Nell’ambito del processo che riguarda il rapimento e l’omicidio di Giulio Regeni, il ricercatore friulano assassinato in Egitto nel 2016, emergono nuove dichiarazioni significative. Alberto Manenti, ex direttore dell’Aise, è stato ascoltato come testimone dalla Prima Corte di Assise di Roma e ha chiarito la posizione di Regeni rispetto ai servizi segreti italiani ed esteri. Le sue parole pongono l’accento su una questione cruciale: la mancanza di collegamenti tra il giovane ricercatore e le agenzie di intelligence.
Manenti smentisce i legami dei servizi segreti italiani
Durante la sua testimonianza, Alberto Manenti ha categoricamente escluso la possibilità che Giulio Regeni fosse un agente dei servizi segreti italiani. “Nella struttura non lo conosceva nessuno,” ha affermato. Manenti ha anche riferito di aver condotto un’indagine informale in merito, contattando i servizi segreti britannici, ovvero l’MI6, per verificare se Regeni fosse riconducibile a loro. La risposta ricevuta ha confermato l’assenza di collegamenti: “Non era una loro risorsa,” ha riportato l’ex direttore. Questa affermazione è significativa, signifying che la figura di Regeni non era associata ad operazioni di spionaggio o missioni governative, ma si presentava piuttosto come un ricercatore colpito dagli eventi tragici che lo hanno portato alla morte.

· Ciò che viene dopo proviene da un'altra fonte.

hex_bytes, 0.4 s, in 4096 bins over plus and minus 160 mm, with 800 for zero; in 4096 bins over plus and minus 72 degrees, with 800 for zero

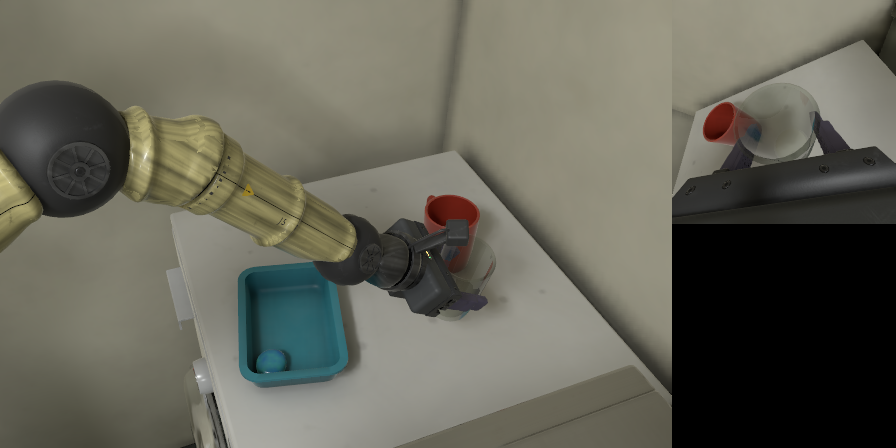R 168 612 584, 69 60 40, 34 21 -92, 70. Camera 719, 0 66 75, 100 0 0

Il muro di gomma degli egiziani e la scomparsa di Regeni
Manenti ha descritto il clima di incertezza e le difficoltà nell’ottenere informazioni dai funzionari egiziani dopo la scomparsa di Regeni. “Ci siamo trovati di fronte a un muro di gomma da parte degli egiziani,” ha commentato, mettendo in evidenza la reticenza con la quale il governo egiziano ha trattato il caso. Negli immediati giorni dopo la scomparsa del ricercatore, Manenti ha notato come parecchi elementi indicasse una situazione di fermo non ufficiale. Questa pratica è nota per essere impiegata in Egitto, spesso sia per straniere che per cittadini locali, svolgendo un ruolo cruciale nella gestione delle scomparse di individui, principalmente quando emergono circostanze sospette.
Altro aspetto degno di nota è che già nella fase iniziale delle indagini, il capo dei servizi segreti egiziani, il Gis, aveva comunicato con il suo omologo italiano riguardo le ferite riscontrate sul corpo di Regeni. “Il Gis comunicò al suo omologo in Italia sulla base del cranio di Regeni,” ha detto Manenti, rilevando come tali informazioni fossero già disponibili, sebbene la conferma ufficiale delle ferite sarebbe giunta solo dieci giorni più tardi, dopo l’autopsia eseguita in Italia. Questo ritardo ha sollevato ulteriori domande sulla trasparenza e sulla cooperazione tra i due paesi nella gestione di un caso così delicato.
La comunicazione critica tra servizi segreti e investigatori
Un altro punto importante emerso durante la testimonianza riguarda la comunicazione tra Manenti e il capo del Gis. All’indomani del ritrovamento del corpo di Regeni, Manenti è stato informato direttamente dall’agente egiziano riguardo ai traumi subiti. “Mi trovavo in albergo al Cairo quando ho ricevuto la notizia della scoperta del corpo,” ha riferito, descrivendo il momento in cui è stato avvisato. Molto rapidamente, Manenti ha contattato il capo del Gis, il quale ha riferito di traumi e segni evidenti sulla vittima. Manenti, in quel frangente, ha ipotizzato “un colpo ricevuto da un corpo contundente,” giungendo a intuire il ritorno imminente di un episodio violento e brutale.
Le affermazioni di Manenti, come ex funzionario di alto livello, offrono una luce diversa su come la questione Regeni sia stata gestita a livello internazionale. La testimonianza enfatizza le dinamiche complesse e spesso conflittuali tra i servizi intelligenti di diversi paesi quando si tratta di affrontare casi di grave violenza e violazione dei diritti umani come quello di Regeni. La mancanza di trasparenza e l’impegno iniziale da parte delle autorità egiziane nel rispondere alle richieste di informazioni solleva interrogativi cruciali sulla responsabilità e sull’operato delle istituzioni coinvolte.